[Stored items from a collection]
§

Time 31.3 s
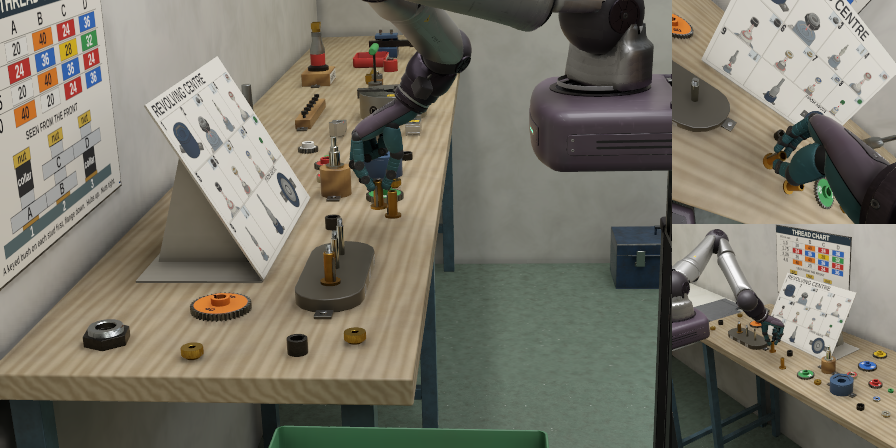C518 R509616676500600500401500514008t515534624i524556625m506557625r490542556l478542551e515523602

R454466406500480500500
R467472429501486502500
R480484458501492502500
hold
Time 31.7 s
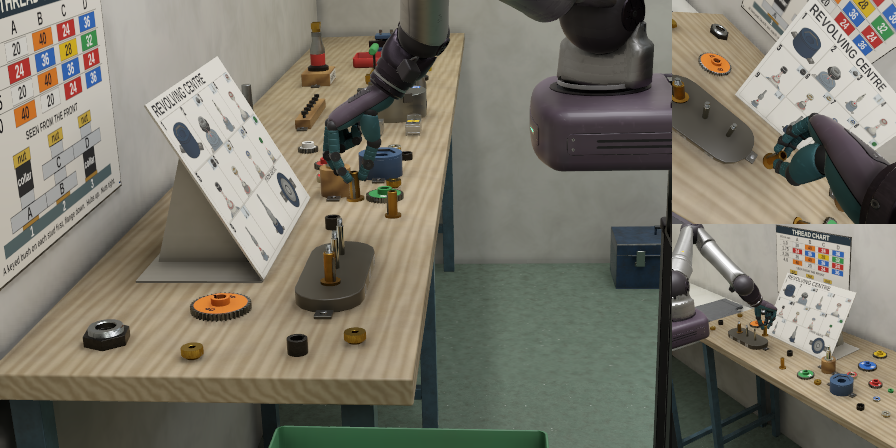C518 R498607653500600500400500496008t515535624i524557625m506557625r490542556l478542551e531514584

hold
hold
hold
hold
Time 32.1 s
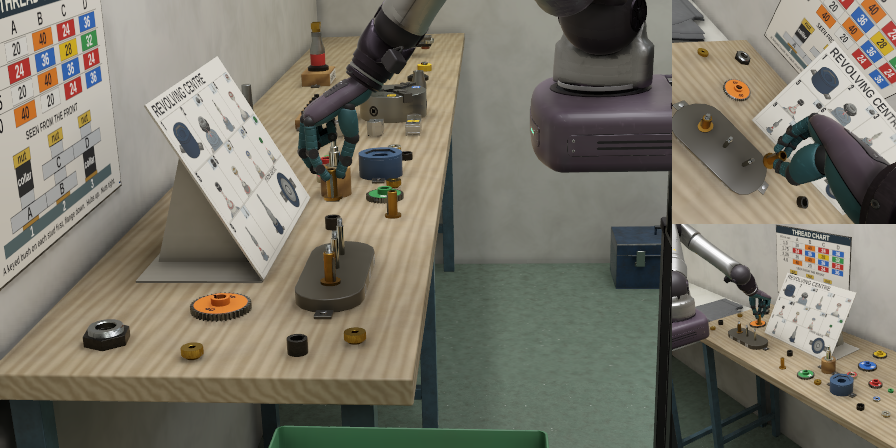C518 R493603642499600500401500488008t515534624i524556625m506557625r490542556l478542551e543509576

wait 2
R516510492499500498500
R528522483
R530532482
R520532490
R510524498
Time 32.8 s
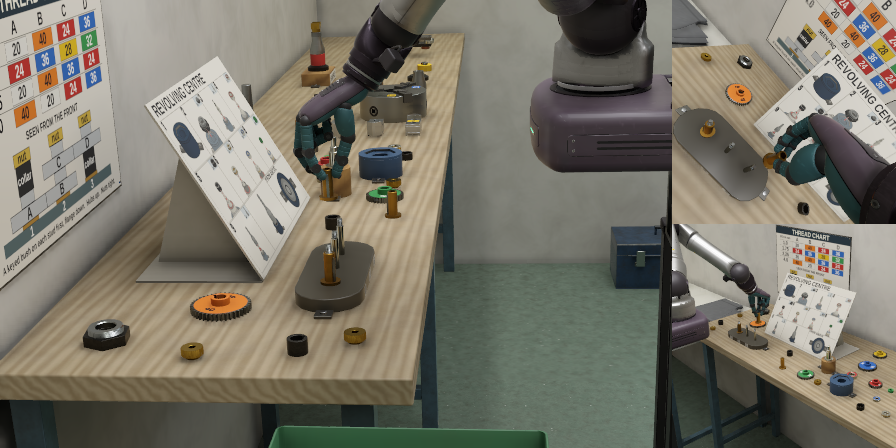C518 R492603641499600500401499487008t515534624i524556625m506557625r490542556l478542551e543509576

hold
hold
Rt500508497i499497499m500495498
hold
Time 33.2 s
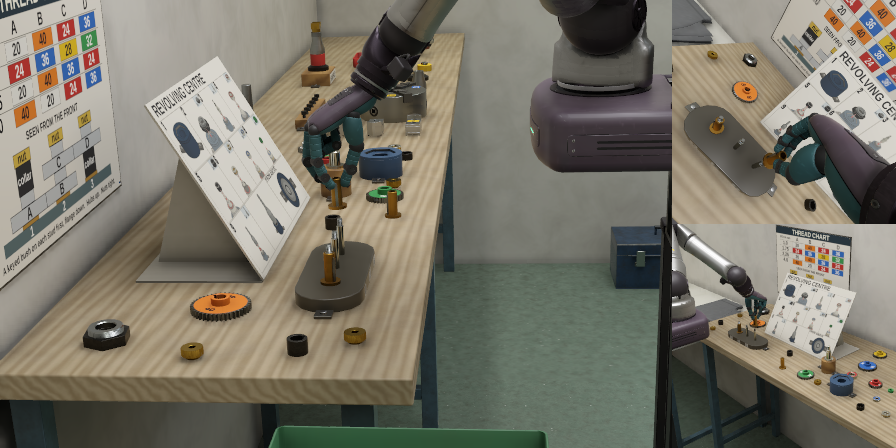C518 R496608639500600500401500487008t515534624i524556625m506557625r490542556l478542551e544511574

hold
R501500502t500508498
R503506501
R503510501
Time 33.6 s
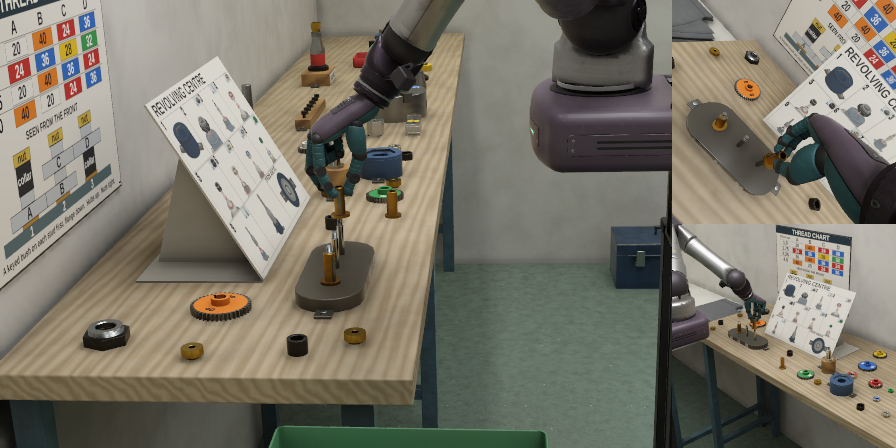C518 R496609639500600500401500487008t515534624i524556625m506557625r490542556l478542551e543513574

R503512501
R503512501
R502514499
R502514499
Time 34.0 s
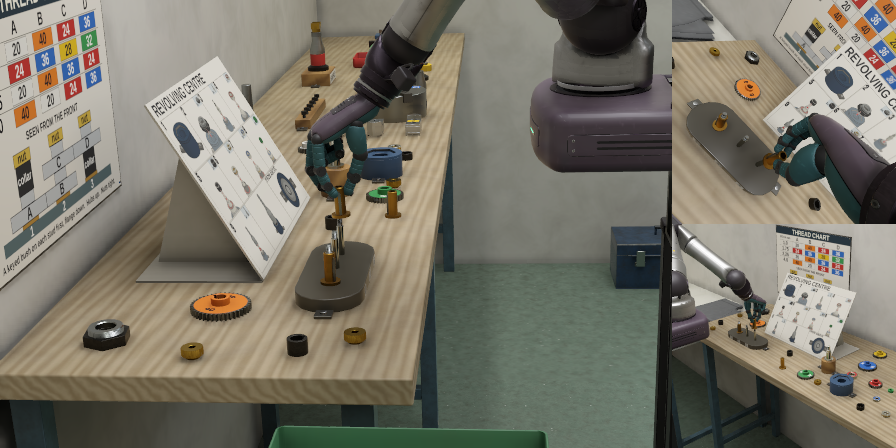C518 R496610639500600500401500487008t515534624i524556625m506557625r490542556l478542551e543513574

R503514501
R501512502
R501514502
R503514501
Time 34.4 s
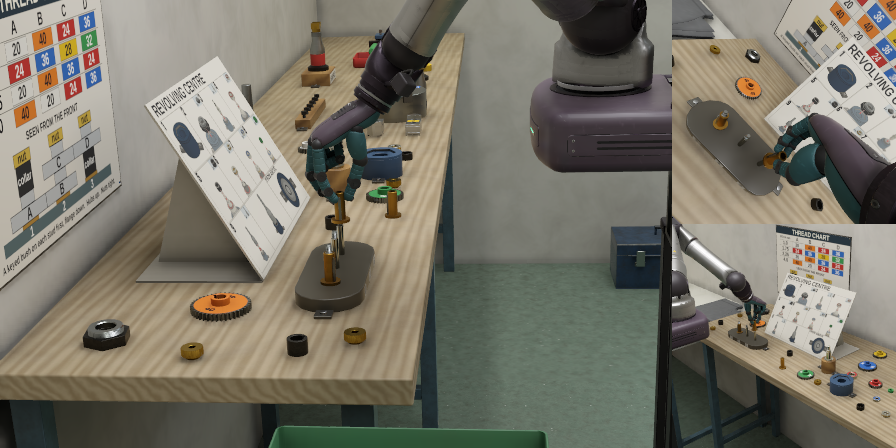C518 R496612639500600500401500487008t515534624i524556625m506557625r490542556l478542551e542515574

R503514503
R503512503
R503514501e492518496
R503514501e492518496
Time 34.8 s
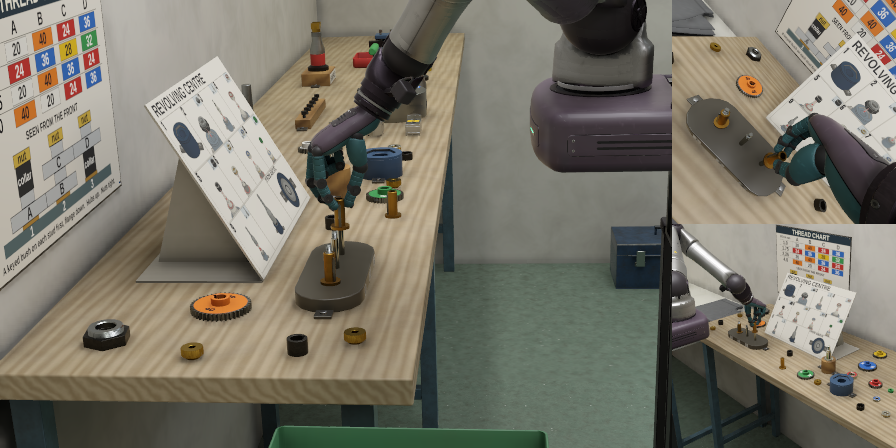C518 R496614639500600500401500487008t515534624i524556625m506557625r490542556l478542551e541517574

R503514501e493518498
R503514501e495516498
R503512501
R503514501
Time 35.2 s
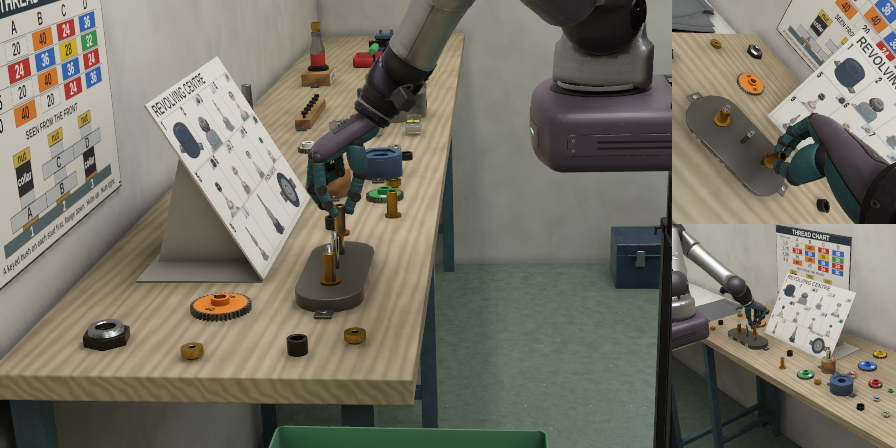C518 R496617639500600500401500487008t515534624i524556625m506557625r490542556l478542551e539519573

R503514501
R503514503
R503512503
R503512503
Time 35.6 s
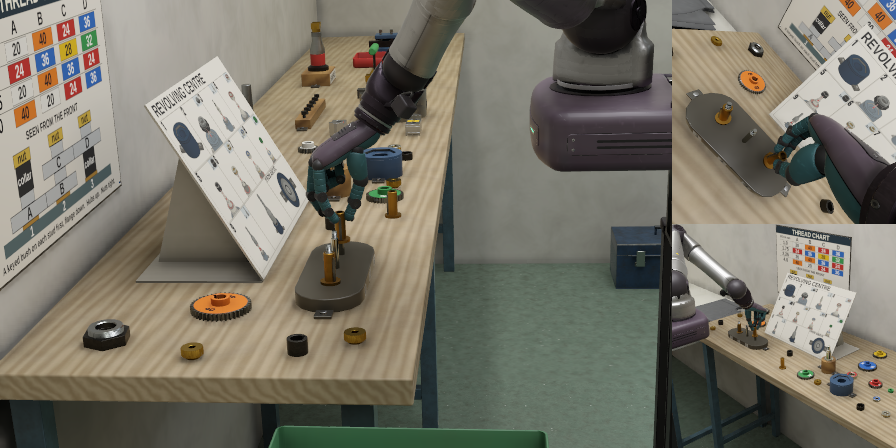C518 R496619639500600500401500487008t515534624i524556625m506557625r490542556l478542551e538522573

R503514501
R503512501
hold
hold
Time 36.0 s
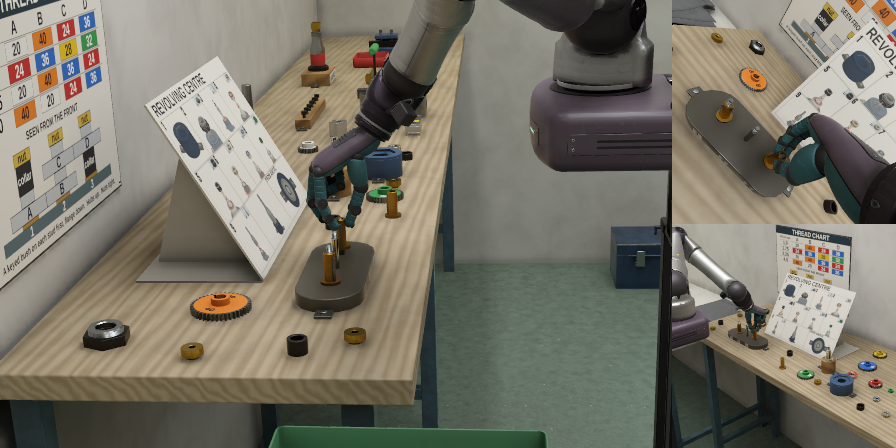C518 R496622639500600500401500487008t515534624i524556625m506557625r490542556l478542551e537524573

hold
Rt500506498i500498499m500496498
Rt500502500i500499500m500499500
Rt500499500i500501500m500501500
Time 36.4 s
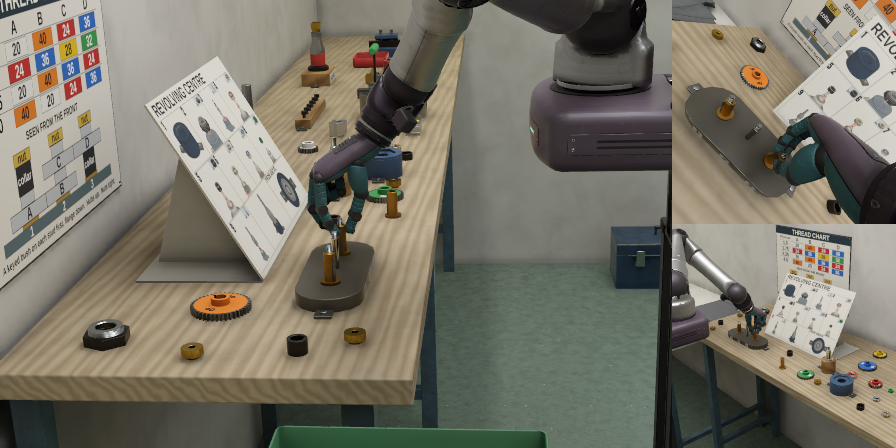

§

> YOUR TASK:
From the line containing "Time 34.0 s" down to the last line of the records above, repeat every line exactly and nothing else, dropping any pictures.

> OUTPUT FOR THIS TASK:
Time 34.0 s
C518 R496610639500600500401500487008t515534624i524556625m506557625r490542556l478542551e543513574

R503514501
R501512502
R501514502
R503514501
Time 34.4 s
C518 R496612639500600500401500487008t515534624i524556625m506557625r490542556l478542551e542515574

R503514503
R503512503
R503514501e492518496
R503514501e492518496
Time 34.8 s
C518 R496614639500600500401500487008t515534624i524556625m506557625r490542556l478542551e541517574

R503514501e493518498
R503514501e495516498
R503512501
R503514501
Time 35.2 s
C518 R496617639500600500401500487008t515534624i524556625m506557625r490542556l478542551e539519573

R503514501
R503514503
R503512503
R503512503
Time 35.6 s
C518 R496619639500600500401500487008t515534624i524556625m506557625r490542556l478542551e538522573

R503514501
R503512501
hold
hold
Time 36.0 s
C518 R496622639500600500401500487008t515534624i524556625m506557625r490542556l478542551e537524573

hold
Rt500506498i500498499m500496498
Rt500502500i500499500m500499500
Rt500499500i500501500m500501500
Time 36.4 s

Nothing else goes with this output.